Your pretty Ruby script gets tokenized, parsed and finally compiled before turnning into machine instructions to be run.

Tokenize

Let’s see an example ruby script that you would write. We would use this simple example snippet throughout this article.

# Simple ruby script: snippet.rb

def add(a, b)
  a + b
end

puts add 1, 2

Ripper.lex

What happens when Ruby tokenize this script. It takes all the individual key words and makes them into a list of tokens.

# Sending it through Ripper for tokenization

require 'ripper'
require 'pp'

pp Ripper.lex("def add(a, b)\n  a + b\nend\n\nputs add 1, 2\n")

# Output

[[[1, 0], :on_kw, "def"],
 [[1, 3], :on_sp, " "],
 [[1, 4], :on_ident, "add"],
 [[1, 7], :on_lparen, "("],
 [[1, 8], :on_ident, "a"],
 [[1, 9], :on_comma, ","],
 [[1, 10], :on_sp, " "],
 [[1, 11], :on_ident, "b"],
 [[1, 12], :on_rparen, ")"],
 [[1, 13], :on_ignored_nl, "\n"],
 [[2, 0], :on_sp, "  "],
 [[2, 2], :on_ident, "a"],
 [[2, 3], :on_sp, " "],
 [[2, 4], :on_op, "+"],
 [[2, 5], :on_sp, " "],
 [[2, 6], :on_ident, "b"],
 [[2, 7], :on_nl, "\n"],
 [[3, 0], :on_kw, "end"],
 [[3, 3], :on_nl, "\n"],
 [[4, 0], :on_ignored_nl, "\n"],
 [[5, 0], :on_ident, "puts"],
 [[5, 4], :on_sp, " "],
 [[5, 5], :on_ident, "add"],
 [[5, 8], :on_sp, " "],
 [[5, 9], :on_int, "1"],
 [[5, 10], :on_comma, ","],
 [[5, 11], :on_sp, " "],
 [[5, 12], :on_int, "2"],
 [[5, 13], :on_nl, "\n"]]

As you can see the tokens split into individual lines. On the left, we have the line number, together with the character number. Next to it is the token as a symbol, :on_kw, on_sp, etc… Following that, are the characters that match the tokens.

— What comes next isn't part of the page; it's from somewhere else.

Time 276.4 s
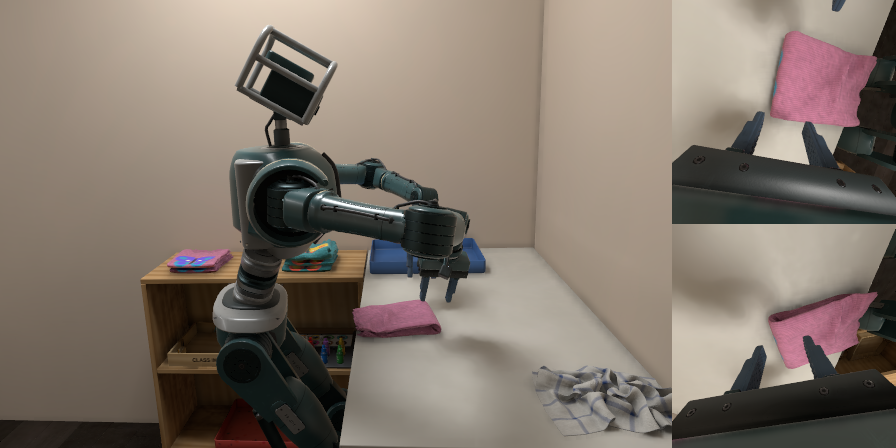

Tokenization will not reflect any syntax errors. yylex will just tokenize the code without any objections. It’s the next step, during parsing where the parser will check for syntax errors.

Parse

After tokenization, Ruby will parse your code with Bison. It uses a specific grammar file and parses your code accordingly. In Ruby, the rules are in a 10,000 line file, parse.y. Taking a look at that file, we can see how Ripper hooks directly into the parser to pull out the list of tokens.

yydebug

To catch a glimpse into the complexities of parsing Ruby code, you can use Ruby’s -y, --yydebug or --dump yydebug option. It will output the internal debug information for each time the parser changes state.

Running the small snippet of code we had earlier.

$ ruby -y snippet.rb
Starting parse
Entering state 0
Reducing stack by rule 1 (line 859):
-> $$ = nterm $@1 ()
Stack now 0
Entering state 2
Reading a token: Next token is token keyword_def ()
Shifting token keyword_def ()
Entering state 7
Reducing stack by rule 347 (line 3091):
   $1 = token keyword_def ()
-> $$ = nterm k_def ()
Stack now 0 2
Entering state 96
Reading a token: Next token is token tIDENTIFIER ()
Shifting token tIDENTIFIER ()
Entering state 393
...
...

Ripper.sexp

Earlier, we learned how to use Ripper to show the tokens that Ruby uses to transform your code. Now let’s take a look at how to use Ripper to display information about how Ruby parses your code.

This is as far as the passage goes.